ETWA|Ch18b: It’s A Beautiful Day

Photo by Fallon Michael on Unsplash

Every Thing We Are is a coming of age novel where Samyukta aka Sam learns that every thing we are is not always on display. This is my first attempt at writing a novel. I started this project as part of #NaNoWriMo2020 before I fell off the wagon. Hope you will read along as I get back to writing it. All episodes of this series are available on the ETWA page. Subscribe to my writing here.

I run. With purpose, as fast as I can. But I am not making progress. You’re following me. No, he is following me. They’ll say I hugged you first. They’ll say it’s my fault. They are right. It is my fault. You don’t go around hugging someone you barely know.

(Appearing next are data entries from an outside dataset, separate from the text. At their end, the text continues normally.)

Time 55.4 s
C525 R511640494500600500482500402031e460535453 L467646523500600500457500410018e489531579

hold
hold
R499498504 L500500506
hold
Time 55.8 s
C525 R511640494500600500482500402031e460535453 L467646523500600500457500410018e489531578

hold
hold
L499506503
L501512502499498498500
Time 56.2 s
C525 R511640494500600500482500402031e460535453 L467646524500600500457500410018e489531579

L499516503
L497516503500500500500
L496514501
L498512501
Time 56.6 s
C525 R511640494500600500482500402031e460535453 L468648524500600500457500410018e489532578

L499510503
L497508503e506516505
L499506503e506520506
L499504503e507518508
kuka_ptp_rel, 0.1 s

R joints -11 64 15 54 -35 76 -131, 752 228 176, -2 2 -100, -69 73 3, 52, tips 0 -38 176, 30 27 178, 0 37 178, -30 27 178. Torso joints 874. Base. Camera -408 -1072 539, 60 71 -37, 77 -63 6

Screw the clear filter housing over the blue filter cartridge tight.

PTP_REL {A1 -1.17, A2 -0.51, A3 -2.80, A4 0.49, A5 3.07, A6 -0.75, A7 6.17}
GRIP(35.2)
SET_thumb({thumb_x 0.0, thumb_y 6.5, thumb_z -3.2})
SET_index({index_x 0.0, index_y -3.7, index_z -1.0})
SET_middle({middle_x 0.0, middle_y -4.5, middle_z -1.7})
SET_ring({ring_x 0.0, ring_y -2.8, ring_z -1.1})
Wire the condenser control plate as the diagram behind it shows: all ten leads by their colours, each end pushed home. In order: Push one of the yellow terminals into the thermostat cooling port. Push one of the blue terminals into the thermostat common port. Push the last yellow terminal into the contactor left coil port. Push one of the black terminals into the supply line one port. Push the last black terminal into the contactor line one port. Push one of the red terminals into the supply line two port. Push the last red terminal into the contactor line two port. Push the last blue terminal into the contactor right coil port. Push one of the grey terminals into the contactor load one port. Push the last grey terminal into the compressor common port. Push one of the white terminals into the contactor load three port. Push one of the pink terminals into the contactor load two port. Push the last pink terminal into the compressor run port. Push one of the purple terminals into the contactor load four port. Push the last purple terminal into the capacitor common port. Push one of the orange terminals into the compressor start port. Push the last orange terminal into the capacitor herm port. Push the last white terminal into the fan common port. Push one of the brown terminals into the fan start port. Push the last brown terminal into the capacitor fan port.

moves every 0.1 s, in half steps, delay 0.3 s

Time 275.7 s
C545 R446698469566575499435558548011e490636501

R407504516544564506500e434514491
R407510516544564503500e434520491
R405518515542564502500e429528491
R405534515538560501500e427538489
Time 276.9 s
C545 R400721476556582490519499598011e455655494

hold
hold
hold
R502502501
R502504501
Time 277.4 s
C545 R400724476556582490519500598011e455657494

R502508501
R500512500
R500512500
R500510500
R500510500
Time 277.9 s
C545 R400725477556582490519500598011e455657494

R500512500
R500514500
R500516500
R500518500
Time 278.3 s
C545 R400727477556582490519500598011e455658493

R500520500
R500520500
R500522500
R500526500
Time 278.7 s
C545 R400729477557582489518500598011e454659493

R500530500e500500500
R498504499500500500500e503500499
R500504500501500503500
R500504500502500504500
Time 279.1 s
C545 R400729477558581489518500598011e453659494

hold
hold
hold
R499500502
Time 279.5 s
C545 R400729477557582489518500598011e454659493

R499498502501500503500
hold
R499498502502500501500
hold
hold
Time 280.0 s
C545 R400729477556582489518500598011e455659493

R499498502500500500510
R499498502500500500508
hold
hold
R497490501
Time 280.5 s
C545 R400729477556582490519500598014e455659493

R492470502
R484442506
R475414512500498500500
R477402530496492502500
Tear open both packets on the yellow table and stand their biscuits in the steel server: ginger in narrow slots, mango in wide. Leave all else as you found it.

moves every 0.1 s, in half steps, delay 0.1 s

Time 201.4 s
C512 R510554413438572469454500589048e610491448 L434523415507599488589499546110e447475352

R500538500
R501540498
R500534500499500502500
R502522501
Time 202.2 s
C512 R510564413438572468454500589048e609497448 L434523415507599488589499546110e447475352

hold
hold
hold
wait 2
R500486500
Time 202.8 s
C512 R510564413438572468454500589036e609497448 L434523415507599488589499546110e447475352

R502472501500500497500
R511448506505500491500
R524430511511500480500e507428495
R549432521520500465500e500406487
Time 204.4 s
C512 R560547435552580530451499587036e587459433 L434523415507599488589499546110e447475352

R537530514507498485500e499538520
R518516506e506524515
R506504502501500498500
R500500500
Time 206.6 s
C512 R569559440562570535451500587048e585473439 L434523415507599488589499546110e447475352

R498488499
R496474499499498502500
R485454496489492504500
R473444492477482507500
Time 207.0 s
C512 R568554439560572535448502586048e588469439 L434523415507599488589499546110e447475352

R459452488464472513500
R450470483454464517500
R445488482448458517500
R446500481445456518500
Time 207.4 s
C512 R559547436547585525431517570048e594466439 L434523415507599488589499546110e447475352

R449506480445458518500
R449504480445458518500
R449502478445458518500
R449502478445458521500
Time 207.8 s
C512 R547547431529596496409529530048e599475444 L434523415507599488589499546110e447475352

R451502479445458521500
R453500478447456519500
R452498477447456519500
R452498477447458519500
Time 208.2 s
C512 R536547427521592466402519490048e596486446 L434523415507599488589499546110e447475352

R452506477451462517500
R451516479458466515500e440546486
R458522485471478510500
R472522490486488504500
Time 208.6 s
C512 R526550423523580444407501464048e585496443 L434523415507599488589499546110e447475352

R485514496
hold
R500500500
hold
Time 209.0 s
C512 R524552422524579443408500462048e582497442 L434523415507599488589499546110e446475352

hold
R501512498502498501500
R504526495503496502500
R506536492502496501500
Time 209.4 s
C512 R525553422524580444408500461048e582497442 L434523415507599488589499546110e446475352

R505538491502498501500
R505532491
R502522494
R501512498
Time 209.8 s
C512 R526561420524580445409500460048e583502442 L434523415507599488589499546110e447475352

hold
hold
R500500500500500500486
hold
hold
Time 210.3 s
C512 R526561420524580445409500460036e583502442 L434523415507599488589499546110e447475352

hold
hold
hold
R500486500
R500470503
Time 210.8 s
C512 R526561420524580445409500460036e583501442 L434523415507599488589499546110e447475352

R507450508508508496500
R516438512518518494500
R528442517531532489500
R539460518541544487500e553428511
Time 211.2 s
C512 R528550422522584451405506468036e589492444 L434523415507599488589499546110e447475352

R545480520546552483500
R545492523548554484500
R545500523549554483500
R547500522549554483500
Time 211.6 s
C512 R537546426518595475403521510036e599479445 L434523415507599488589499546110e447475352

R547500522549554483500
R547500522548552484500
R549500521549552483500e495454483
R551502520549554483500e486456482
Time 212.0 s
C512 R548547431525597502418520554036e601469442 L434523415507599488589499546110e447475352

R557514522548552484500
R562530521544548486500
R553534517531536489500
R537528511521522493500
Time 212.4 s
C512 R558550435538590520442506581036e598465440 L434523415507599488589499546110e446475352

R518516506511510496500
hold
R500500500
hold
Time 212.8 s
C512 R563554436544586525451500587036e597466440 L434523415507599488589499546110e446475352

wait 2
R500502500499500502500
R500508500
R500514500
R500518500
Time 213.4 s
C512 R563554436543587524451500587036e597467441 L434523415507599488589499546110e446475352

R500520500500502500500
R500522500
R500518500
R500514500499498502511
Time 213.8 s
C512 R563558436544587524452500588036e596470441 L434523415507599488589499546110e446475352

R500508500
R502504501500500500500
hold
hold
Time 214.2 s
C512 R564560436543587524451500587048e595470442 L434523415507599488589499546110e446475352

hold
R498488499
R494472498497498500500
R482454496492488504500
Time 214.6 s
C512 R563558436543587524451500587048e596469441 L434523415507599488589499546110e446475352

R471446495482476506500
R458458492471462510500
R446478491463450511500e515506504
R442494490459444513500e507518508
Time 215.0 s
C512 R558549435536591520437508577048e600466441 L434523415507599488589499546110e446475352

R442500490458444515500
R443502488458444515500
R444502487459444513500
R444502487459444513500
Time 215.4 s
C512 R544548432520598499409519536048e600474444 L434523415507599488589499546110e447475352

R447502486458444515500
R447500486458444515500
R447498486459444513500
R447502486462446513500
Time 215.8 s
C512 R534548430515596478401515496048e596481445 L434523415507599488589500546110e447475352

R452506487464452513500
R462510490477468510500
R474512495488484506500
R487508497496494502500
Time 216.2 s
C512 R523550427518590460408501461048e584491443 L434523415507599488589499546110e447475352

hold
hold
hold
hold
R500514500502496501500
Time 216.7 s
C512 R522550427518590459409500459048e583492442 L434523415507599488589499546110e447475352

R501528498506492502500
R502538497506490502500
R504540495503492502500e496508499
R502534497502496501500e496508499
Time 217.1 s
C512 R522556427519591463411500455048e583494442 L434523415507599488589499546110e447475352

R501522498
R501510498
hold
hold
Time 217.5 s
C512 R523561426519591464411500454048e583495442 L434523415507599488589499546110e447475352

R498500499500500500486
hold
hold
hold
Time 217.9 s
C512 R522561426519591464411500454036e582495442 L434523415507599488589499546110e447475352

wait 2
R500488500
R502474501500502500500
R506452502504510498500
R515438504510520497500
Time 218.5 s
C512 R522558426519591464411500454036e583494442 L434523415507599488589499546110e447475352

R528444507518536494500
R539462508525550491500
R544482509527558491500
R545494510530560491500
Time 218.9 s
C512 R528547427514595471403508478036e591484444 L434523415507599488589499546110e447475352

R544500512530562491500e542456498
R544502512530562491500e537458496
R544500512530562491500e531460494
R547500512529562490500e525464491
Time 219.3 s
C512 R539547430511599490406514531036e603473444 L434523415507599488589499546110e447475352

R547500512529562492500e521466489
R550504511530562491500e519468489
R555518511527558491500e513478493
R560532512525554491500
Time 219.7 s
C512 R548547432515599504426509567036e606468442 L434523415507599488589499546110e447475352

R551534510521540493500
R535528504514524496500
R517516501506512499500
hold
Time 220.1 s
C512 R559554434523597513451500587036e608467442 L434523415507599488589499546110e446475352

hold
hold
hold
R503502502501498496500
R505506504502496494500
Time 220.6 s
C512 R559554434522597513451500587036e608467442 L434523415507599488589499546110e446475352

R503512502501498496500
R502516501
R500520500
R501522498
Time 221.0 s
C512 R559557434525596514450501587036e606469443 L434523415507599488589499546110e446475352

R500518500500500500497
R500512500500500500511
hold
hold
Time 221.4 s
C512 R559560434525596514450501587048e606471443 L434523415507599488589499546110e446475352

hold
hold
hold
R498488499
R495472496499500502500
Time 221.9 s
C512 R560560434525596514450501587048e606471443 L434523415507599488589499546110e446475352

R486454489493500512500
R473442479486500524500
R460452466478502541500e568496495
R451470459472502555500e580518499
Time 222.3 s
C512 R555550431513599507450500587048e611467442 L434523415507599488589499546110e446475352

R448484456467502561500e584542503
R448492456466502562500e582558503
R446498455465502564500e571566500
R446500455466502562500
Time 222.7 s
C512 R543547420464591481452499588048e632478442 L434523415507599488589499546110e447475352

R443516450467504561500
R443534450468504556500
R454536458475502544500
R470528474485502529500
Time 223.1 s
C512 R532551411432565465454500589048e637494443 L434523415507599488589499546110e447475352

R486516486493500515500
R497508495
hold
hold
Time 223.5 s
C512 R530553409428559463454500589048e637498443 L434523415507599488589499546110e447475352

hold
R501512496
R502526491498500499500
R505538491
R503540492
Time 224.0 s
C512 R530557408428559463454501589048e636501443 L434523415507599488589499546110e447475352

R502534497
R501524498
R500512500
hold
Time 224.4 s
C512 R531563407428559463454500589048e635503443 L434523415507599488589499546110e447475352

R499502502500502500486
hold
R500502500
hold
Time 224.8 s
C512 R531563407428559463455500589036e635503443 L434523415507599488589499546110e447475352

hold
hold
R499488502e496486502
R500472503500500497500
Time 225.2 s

“Don’t run away from me. I’ve missed you. I love you. All I can think of is for us to be together. I want to hug you so tight, you can never leave.” Coming from this dual person, these romantic words are an assault to my ears.

I crouch behind a big banyan tree where I am sure they won’t look. In a heartbeat I hear them near me. I don’t look up but I know they are there. My ears are hot. A cold, tingling sensation runs down my arms. As I get up I stumble. I look down and see that I am wearing the loose robe-like uniform from the ashram. I gather my garment and run. 

Suddenly the park is crowded. Many of my classmates are here. Lesbo Sam, Lesbo Sam, Lesbo Sam. They jeer as I run past. Ahead, my teachers are lounging on a park bench, popping peanuts. “Good Morning Ma’am” I approach them for safety, meaning to complain about my classmates. But someone behind me says, “My girl, you’ve completely lost the plot.” It’s principal ma’am, a terror on a regular day. “Your classmates are not wrong, are they?”, she leads with a question. And instead of answering her question obediently, I bolt. 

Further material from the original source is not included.